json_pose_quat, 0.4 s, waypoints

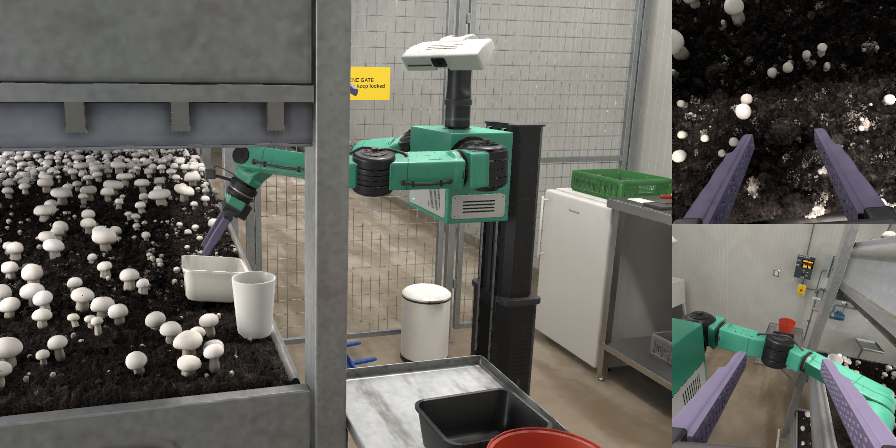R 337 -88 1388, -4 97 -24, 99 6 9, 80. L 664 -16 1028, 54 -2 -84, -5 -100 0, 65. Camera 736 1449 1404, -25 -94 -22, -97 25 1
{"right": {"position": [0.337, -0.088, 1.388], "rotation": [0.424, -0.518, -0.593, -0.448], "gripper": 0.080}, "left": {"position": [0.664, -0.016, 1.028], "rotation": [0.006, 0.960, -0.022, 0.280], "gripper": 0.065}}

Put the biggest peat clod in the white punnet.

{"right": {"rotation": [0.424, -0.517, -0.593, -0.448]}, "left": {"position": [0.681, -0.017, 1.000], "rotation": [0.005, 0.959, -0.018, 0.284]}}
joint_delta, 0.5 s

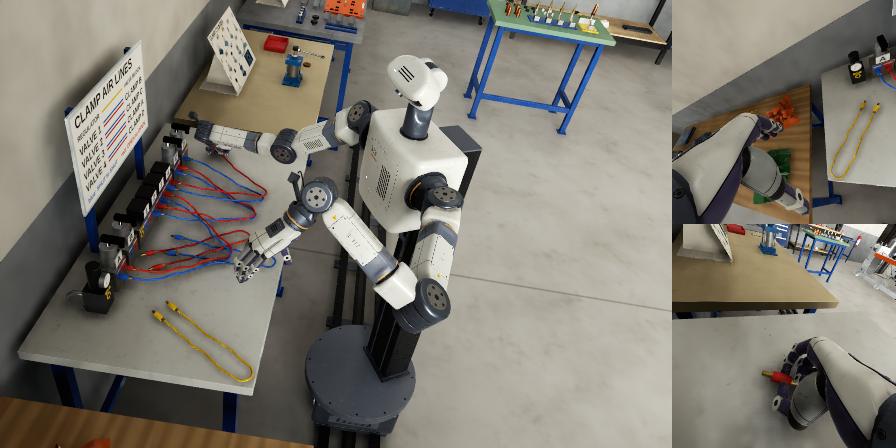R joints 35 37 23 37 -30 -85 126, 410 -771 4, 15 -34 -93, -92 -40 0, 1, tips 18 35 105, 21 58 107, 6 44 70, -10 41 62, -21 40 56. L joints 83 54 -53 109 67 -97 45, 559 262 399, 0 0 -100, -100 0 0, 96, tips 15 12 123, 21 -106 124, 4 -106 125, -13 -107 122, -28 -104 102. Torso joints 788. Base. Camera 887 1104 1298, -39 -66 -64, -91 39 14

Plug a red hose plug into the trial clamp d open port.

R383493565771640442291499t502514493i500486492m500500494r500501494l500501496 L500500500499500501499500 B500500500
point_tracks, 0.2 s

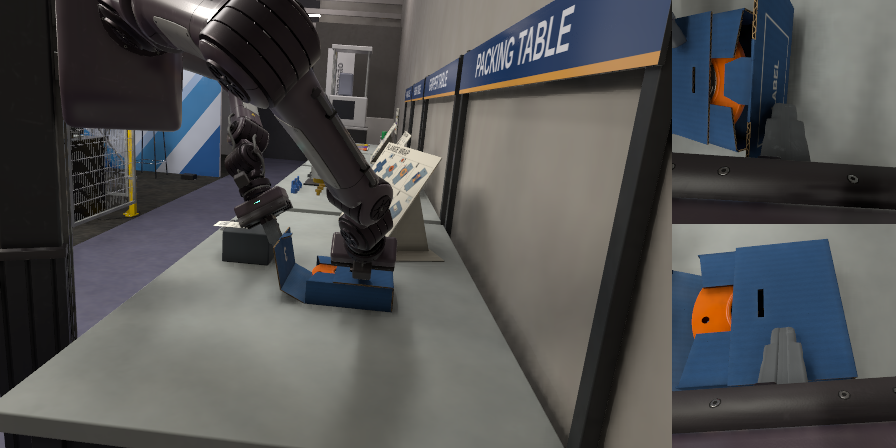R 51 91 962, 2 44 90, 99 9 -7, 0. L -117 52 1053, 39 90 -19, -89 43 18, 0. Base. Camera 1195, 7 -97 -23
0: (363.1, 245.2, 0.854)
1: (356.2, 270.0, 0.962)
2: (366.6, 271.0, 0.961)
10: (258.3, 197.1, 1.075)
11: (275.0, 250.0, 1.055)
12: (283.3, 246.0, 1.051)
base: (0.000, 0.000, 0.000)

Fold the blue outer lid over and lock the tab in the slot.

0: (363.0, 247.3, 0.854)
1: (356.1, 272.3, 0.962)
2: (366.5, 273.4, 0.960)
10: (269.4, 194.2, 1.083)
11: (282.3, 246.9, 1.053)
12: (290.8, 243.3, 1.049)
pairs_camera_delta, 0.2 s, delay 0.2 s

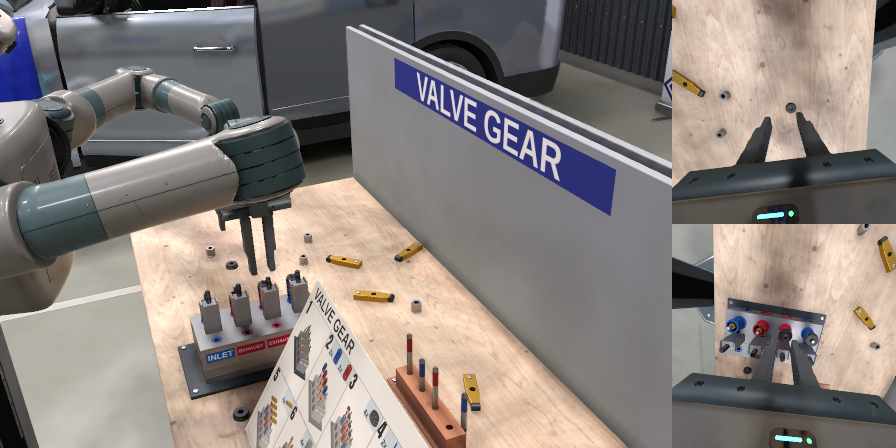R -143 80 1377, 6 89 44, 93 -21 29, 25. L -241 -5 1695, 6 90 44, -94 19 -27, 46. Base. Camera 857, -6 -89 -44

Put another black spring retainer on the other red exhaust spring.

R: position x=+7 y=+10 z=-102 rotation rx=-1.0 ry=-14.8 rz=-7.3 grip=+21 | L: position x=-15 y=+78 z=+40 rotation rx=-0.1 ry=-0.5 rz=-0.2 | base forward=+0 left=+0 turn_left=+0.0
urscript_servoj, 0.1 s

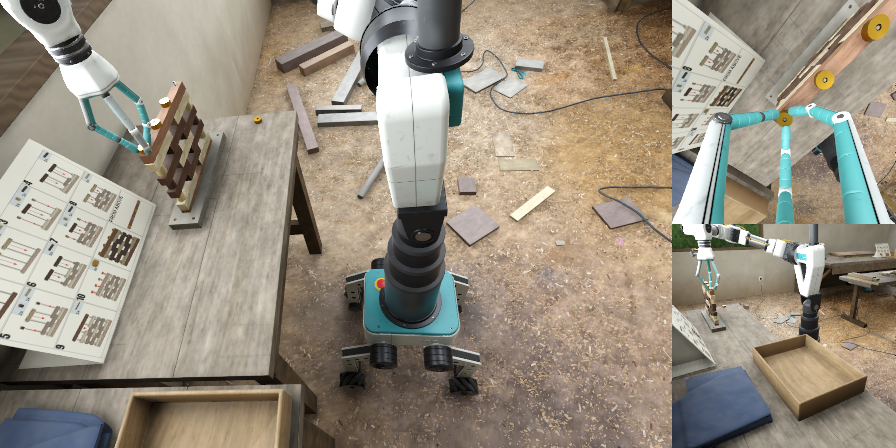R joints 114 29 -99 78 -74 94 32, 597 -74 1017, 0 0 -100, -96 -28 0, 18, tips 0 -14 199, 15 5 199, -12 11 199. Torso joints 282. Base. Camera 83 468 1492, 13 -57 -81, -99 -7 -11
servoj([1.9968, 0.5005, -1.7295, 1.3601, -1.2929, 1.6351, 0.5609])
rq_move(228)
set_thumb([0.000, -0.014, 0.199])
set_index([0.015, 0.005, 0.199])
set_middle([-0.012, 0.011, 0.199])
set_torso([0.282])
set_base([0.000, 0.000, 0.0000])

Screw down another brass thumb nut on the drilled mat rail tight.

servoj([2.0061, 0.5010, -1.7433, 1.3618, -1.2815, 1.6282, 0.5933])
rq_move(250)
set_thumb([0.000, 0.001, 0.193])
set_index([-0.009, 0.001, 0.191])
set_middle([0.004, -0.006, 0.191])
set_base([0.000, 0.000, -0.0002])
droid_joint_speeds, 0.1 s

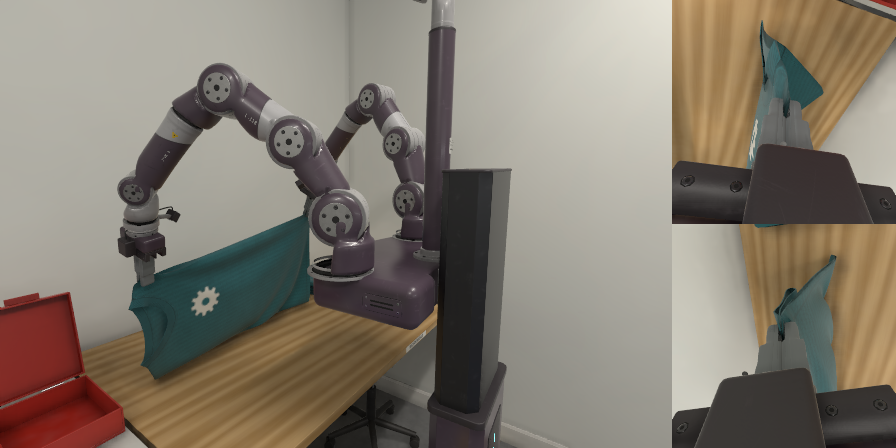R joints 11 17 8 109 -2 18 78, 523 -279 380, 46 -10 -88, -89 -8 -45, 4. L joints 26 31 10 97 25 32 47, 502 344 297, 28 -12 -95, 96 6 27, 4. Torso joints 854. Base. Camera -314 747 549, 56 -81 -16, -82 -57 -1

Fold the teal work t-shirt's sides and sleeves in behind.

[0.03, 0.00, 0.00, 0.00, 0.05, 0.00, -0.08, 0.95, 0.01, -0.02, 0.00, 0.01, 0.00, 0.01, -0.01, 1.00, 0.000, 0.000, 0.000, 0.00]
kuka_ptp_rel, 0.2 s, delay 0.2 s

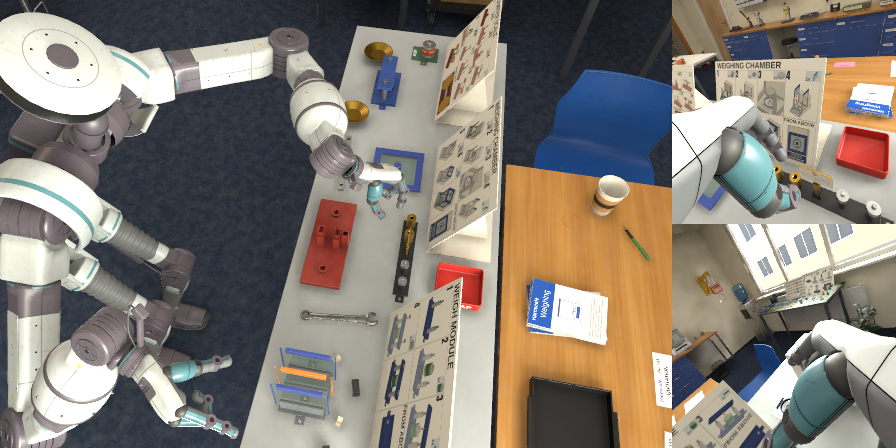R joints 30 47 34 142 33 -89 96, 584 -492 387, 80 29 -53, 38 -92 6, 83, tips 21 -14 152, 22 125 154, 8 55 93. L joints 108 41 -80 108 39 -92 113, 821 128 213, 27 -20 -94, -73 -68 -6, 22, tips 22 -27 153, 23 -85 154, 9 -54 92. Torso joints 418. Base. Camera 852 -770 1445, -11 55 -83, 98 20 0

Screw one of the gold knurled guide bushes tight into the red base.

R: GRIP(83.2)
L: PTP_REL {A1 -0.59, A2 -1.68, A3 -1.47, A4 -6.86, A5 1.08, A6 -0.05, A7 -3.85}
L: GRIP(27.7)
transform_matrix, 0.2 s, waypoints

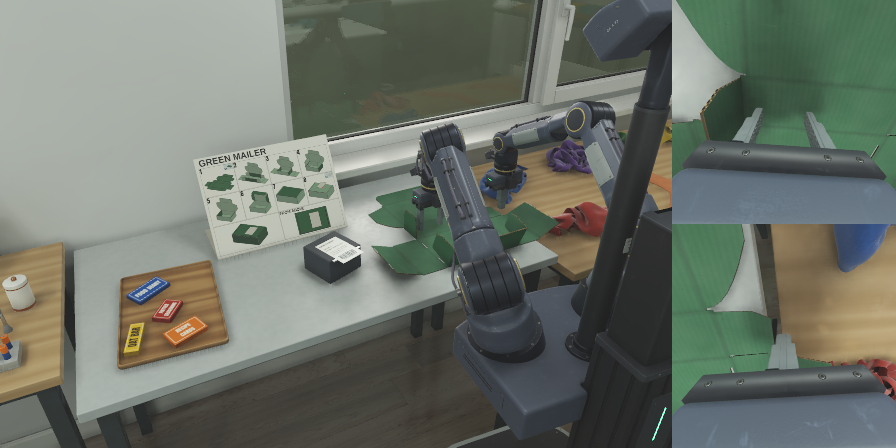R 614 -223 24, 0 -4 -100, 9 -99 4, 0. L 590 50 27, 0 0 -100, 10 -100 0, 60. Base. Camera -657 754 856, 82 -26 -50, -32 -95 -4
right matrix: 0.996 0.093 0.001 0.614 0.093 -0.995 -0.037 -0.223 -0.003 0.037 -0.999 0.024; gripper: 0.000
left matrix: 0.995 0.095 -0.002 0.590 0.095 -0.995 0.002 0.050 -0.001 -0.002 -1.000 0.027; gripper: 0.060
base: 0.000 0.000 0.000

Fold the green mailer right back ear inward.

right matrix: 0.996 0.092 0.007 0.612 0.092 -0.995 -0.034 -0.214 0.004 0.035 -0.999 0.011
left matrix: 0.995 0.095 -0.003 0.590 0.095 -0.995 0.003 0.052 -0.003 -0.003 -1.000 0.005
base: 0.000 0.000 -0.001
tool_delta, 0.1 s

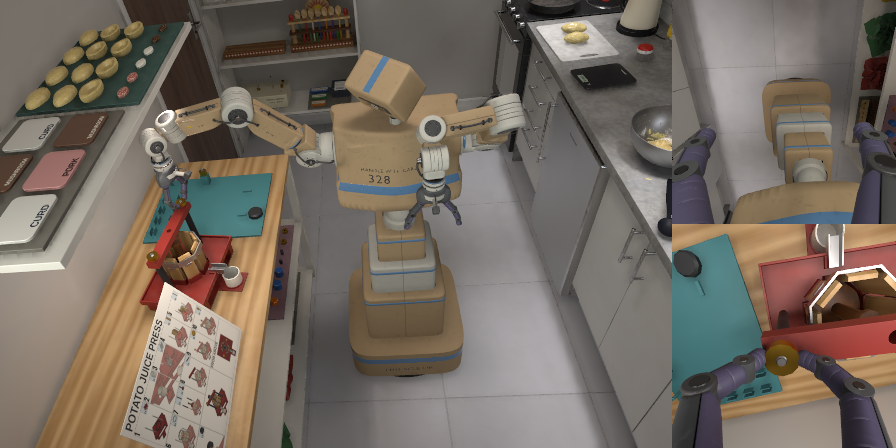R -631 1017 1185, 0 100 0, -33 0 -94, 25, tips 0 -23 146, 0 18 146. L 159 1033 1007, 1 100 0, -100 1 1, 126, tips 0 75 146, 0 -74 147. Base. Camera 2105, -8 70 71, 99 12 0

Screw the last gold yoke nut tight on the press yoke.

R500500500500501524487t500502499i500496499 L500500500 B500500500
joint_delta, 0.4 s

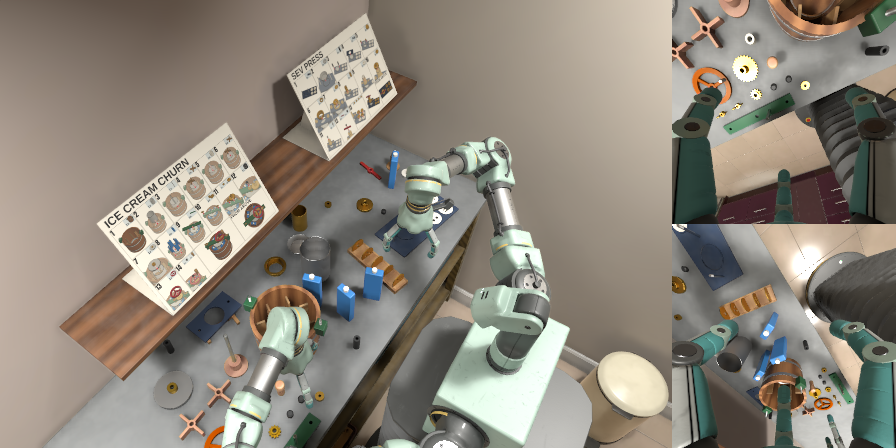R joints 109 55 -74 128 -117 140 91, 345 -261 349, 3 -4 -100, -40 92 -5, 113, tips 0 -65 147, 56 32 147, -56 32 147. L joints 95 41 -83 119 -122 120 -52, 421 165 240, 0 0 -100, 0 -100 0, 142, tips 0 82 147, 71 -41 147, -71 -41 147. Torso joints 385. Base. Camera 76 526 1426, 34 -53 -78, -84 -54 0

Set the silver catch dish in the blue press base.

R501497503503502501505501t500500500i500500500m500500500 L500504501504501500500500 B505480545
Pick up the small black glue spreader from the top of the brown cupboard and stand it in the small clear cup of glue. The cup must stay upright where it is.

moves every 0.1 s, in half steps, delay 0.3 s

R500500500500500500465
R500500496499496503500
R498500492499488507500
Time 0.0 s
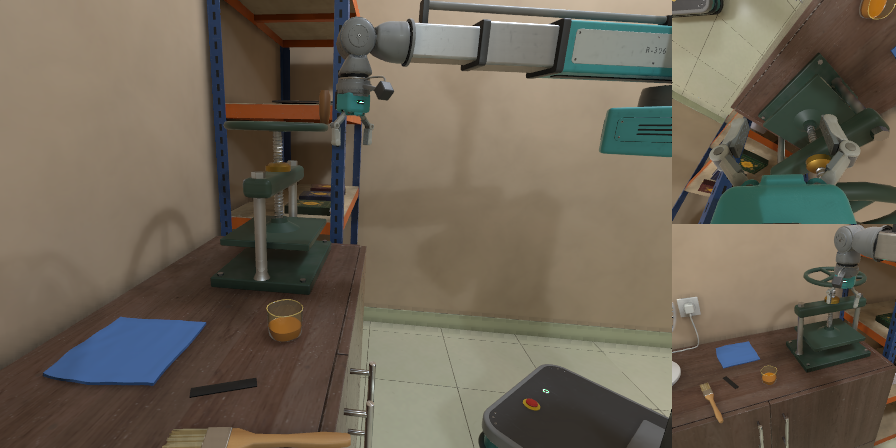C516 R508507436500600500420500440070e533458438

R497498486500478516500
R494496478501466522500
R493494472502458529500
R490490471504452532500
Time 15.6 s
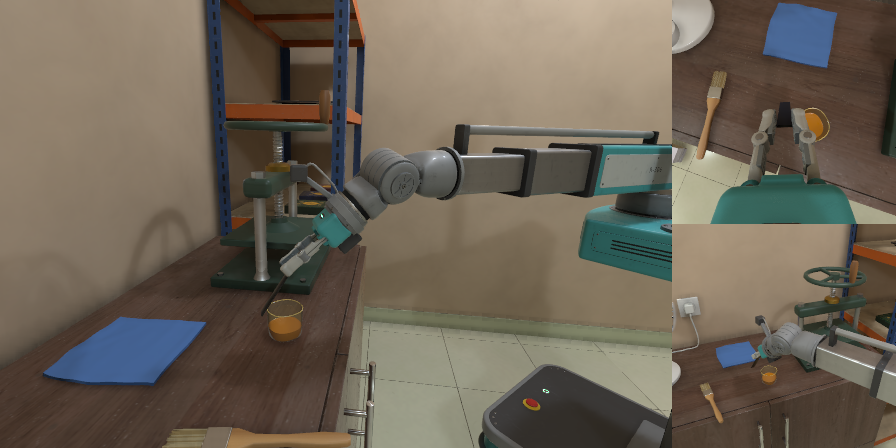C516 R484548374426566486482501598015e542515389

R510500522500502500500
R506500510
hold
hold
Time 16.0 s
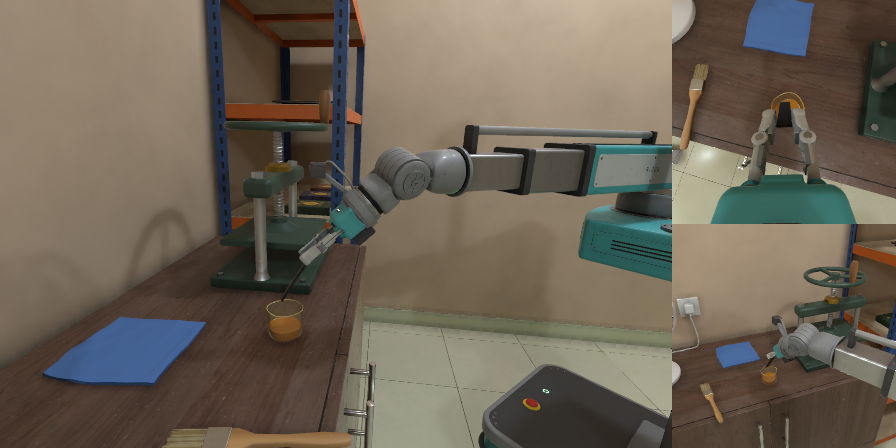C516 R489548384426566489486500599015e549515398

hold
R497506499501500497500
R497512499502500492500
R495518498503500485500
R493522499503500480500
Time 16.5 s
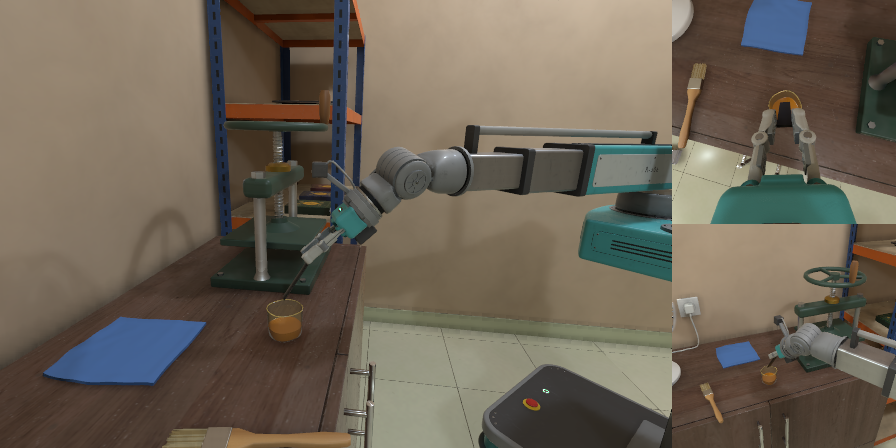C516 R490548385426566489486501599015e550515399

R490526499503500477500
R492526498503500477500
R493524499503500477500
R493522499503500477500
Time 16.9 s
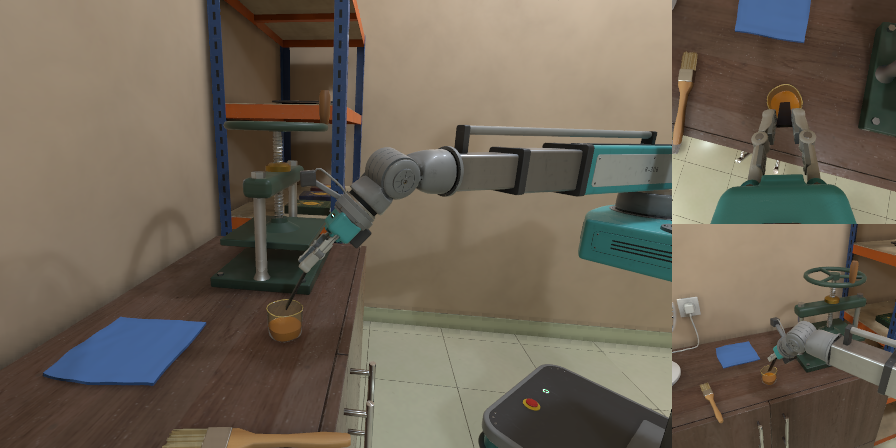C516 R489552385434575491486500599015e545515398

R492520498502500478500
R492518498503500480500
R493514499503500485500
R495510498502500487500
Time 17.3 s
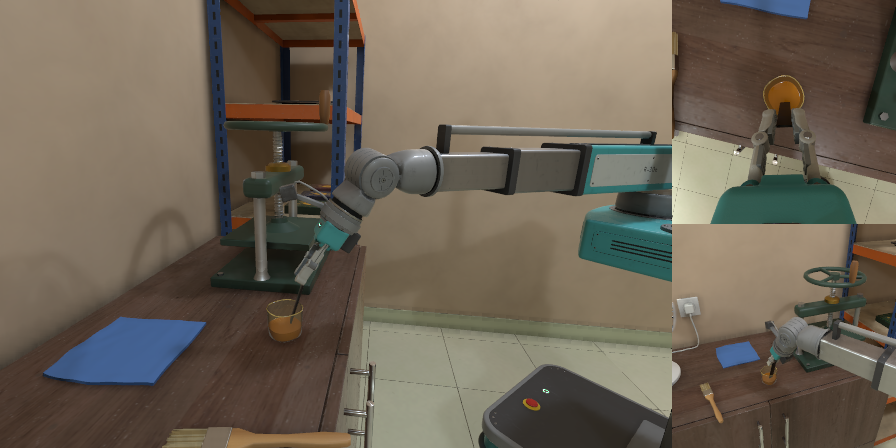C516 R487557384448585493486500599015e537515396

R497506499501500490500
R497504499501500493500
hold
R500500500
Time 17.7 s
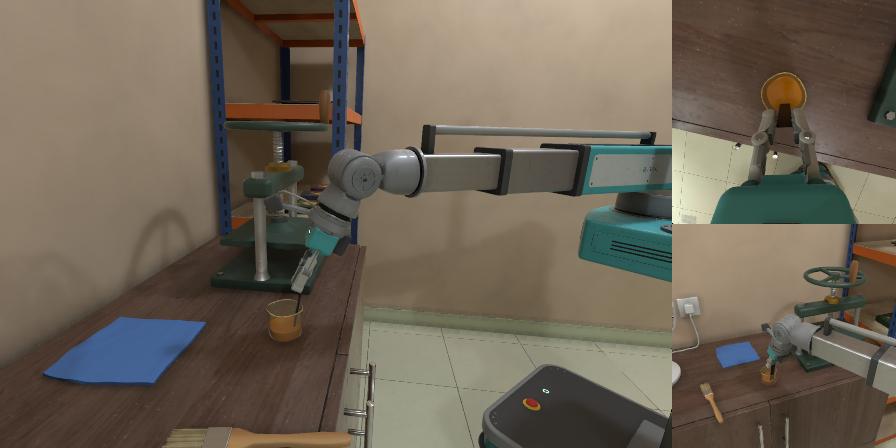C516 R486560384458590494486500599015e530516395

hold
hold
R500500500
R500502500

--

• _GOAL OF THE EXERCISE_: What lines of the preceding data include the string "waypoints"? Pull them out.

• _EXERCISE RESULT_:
json_pose_quat, 0.4 s, waypoints
transform_matrix, 0.2 s, waypoints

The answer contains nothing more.